Now as far as their timeline, let’s be very clear about what Republicans are trying to do with this six month CR. They’re trying to lay the groundwork for Project 2025 in hopes they get a favorable result in the election. That is why the right wing is pushing this. It's not just, you know, they don't like government funding. They have this horrible document, Project 2025, which would turn America inside out. I believe it would create huge economic, social, and all kinds of problems, problems of protecting freedom. But that's what they want to do. That's their goal. Why Speaker Johnson goes along with it is beyond me.

By trying to set up a funding fight in March, right wing Republicans hope for the chance to hold government funding hostage in exchange for some of the nastiest, most harmful policies that Donald Trump promises in Project 2025.

Let there be no mistake: Project 2025 is the Trump Agenda. Some of his top advisers helped put it together. Some of the lead people on this are talked about for high-up positions in a Trump Administration, should, God forbid, it occur. Over 140 people who have worked in the Trump Administration contributed to it.

To call the ideas in Trump’s Project 2025 radical would be an understatement.

Project 2025 would pave the way for the hard-right’s national abortion ban by restricting access to FDA-approved medication.

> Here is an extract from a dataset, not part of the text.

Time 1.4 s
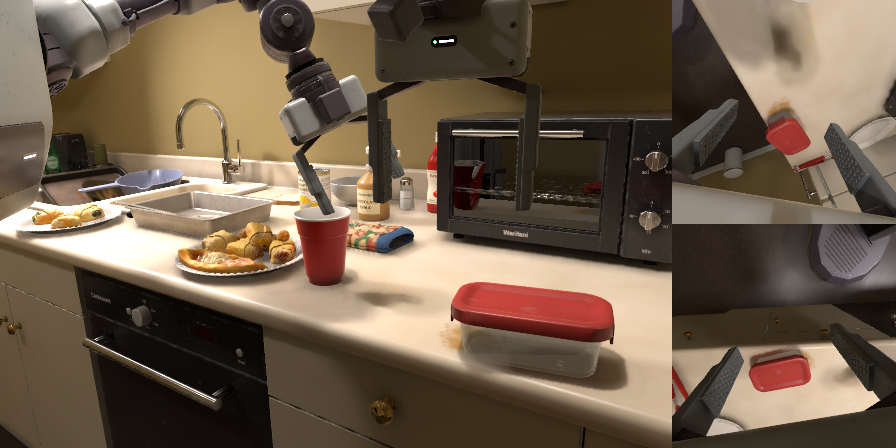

Project 2025 would abolish the Department of Education, decimate our public education system by wiping out school meal programs. Hungry kids? Want to send kids to school with an empty belly? They can't learn. Oh, we have to spend a little to provide a nutritious breakfast, which incidentally helps our farmers? Isn’t that horrible, says the right wing. They’d rather their billionaires – who help fund all of this stuff – pay even less money to the government. It would defund public schools, they’d end student loan forgiveness. All the young people who have the burden of student loans on their back, you, I, others, are trying to reduce or eliminate that burden. Forget it, if this right wing budget goes into effect.

Project 2025 would make health care less affordable for tens of millions of Americans, it would rip away benefits from our veterans, it would attack small farmers and small businesses, and so much more. The list goes on and on and on, unfortunately.

These ideas aren’t theoretical, oh no. They’re not abstract ideas up in the clouds. They are real proposals that the hard-right intends to push if they come into power.

They are so narrow and focused on their own agenda. As I said, in large part over the years, funded by billionaires, greedy. Not all wealthy people are greedy. Many of them understand their obligation to help the country that's been so good to them. But they're a narrow group, very greedy. They don't want to pay any taxes, some of them. Let's have a national sales tax, some of them say, which would create huge inflation on the average middle class. They don't have to pay income tax? Lord help us.

And Republicans right now are hoping that a funding fight early next year would turn into a hostage negotiation between keeping the government open and passing Project 2025’s terrible policies.

But let me assure the American people, we Democrats aren’t fooled. Let me assure our mainstream Republicans, who quietly grit their teeth when they hear about this, that the American people are not fooled. A surprisingly large number of American people have already heard of Project 2025 and don't like it. The more people learn about Project 2025, the more they realize how devastating it is and how horrible it would be for our economy, how disastrous it would be for public safety, and how catastrophic it would be for our country.